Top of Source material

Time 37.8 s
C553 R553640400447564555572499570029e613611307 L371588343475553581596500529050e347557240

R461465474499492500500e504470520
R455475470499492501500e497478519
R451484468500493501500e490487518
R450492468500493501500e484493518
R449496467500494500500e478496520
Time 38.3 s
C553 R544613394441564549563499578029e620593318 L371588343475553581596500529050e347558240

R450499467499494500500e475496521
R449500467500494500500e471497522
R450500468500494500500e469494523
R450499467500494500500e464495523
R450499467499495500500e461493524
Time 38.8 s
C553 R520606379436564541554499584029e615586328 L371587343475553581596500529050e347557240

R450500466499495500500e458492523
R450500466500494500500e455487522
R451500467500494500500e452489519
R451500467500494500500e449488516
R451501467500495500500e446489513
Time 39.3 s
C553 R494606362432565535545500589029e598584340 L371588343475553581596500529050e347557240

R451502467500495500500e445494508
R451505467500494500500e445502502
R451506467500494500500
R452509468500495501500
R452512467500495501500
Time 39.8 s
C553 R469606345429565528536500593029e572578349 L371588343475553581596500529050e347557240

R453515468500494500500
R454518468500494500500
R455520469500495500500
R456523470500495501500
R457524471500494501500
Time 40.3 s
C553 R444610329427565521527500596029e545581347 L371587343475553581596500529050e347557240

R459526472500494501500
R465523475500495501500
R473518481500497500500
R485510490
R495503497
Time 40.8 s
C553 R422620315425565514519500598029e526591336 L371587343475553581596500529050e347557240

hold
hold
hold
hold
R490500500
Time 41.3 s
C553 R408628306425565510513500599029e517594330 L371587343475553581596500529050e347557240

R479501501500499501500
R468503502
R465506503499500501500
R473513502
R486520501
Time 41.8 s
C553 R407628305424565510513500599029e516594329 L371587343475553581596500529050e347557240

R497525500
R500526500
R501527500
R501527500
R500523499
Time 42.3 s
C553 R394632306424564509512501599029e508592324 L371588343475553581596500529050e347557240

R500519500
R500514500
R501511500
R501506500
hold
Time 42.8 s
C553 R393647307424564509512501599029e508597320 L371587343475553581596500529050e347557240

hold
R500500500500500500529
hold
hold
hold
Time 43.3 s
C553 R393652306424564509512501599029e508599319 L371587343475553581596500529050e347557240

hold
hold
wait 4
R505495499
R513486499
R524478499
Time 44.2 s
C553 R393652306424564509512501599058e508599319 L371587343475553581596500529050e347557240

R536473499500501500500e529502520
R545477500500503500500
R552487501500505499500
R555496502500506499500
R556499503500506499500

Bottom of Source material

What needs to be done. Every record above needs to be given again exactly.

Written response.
Time 37.8 s
C553 R553640400447564555572499570029e613611307 L371588343475553581596500529050e347557240

R461465474499492500500e504470520
R455475470499492501500e497478519
R451484468500493501500e490487518
R450492468500493501500e484493518
R449496467500494500500e478496520
Time 38.3 s
C553 R544613394441564549563499578029e620593318 L371588343475553581596500529050e347558240

R450499467499494500500e475496521
R449500467500494500500e471497522
R450500468500494500500e469494523
R450499467500494500500e464495523
R450499467499495500500e461493524
Time 38.8 s
C553 R520606379436564541554499584029e615586328 L371587343475553581596500529050e347557240

R450500466499495500500e458492523
R450500466500494500500e455487522
R451500467500494500500e452489519
R451500467500494500500e449488516
R451501467500495500500e446489513
Time 39.3 s
C553 R494606362432565535545500589029e598584340 L371588343475553581596500529050e347557240

R451502467500495500500e445494508
R451505467500494500500e445502502
R451506467500494500500
R452509468500495501500
R452512467500495501500
Time 39.8 s
C553 R469606345429565528536500593029e572578349 L371588343475553581596500529050e347557240

R453515468500494500500
R454518468500494500500
R455520469500495500500
R456523470500495501500
R457524471500494501500
Time 40.3 s
C553 R444610329427565521527500596029e545581347 L371587343475553581596500529050e347557240

R459526472500494501500
R465523475500495501500
R473518481500497500500
R485510490
R495503497
Time 40.8 s
C553 R422620315425565514519500598029e526591336 L371587343475553581596500529050e347557240

hold
hold
hold
hold
R490500500
Time 41.3 s
C553 R408628306425565510513500599029e517594330 L371587343475553581596500529050e347557240

R479501501500499501500
R468503502
R465506503499500501500
R473513502
R486520501
Time 41.8 s
C553 R407628305424565510513500599029e516594329 L371587343475553581596500529050e347557240

R497525500
R500526500
R501527500
R501527500
R500523499
Time 42.3 s
C553 R394632306424564509512501599029e508592324 L371588343475553581596500529050e347557240

R500519500
R500514500
R501511500
R501506500
hold
Time 42.8 s
C553 R393647307424564509512501599029e508597320 L371587343475553581596500529050e347557240

hold
R500500500500500500529
hold
hold
hold
Time 43.3 s
C553 R393652306424564509512501599029e508599319 L371587343475553581596500529050e347557240

hold
hold
wait 4
R505495499
R513486499
R524478499
Time 44.2 s
C553 R393652306424564509512501599058e508599319 L371587343475553581596500529050e347557240

R536473499500501500500e529502520
R545477500500503500500
R552487501500505499500
R555496502500506499500
R556499503500506499500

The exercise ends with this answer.